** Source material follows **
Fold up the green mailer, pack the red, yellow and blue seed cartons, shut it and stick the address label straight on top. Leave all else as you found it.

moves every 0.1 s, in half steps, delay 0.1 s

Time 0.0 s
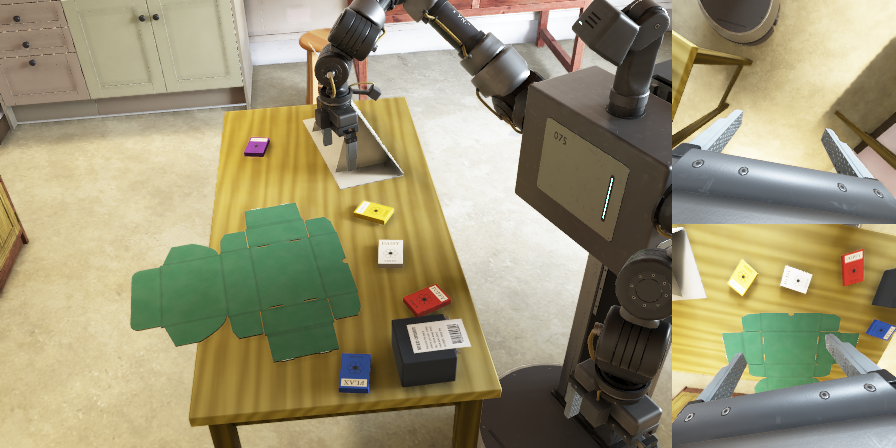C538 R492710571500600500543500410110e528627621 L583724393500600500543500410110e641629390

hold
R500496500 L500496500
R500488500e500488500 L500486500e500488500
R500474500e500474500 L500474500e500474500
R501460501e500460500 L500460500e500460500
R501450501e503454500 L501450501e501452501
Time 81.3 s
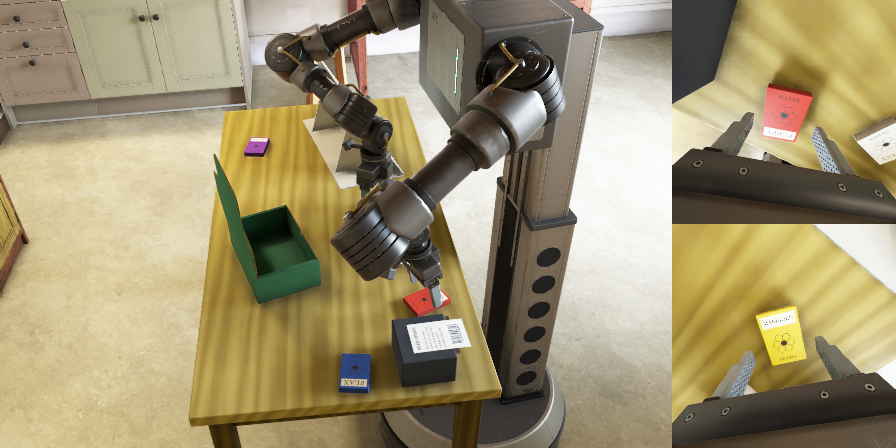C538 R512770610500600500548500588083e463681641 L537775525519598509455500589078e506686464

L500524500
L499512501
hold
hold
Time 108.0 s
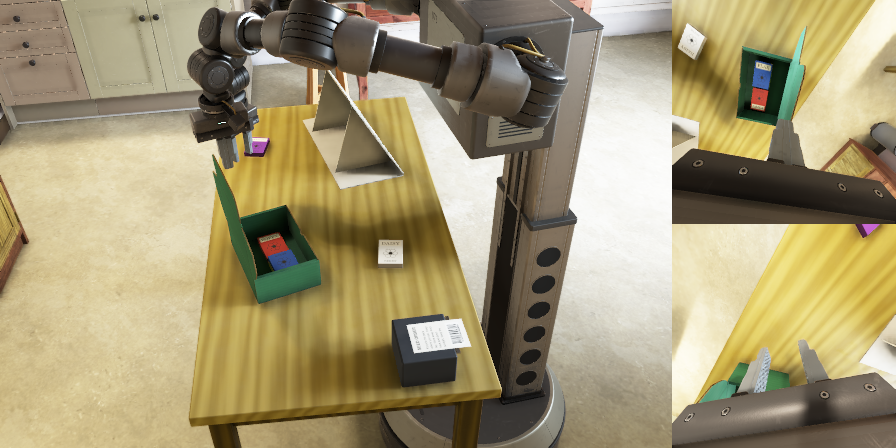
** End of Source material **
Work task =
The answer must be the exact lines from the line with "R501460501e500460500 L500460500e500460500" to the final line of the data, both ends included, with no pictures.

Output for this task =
R501460501e500460500 L500460500e500460500
R501450501e503454500 L501450501e501452501
Time 81.3 s
C538 R512770610500600500548500588083e463681641 L537775525519598509455500589078e506686464

L500524500
L499512501
hold
hold
Time 108.0 s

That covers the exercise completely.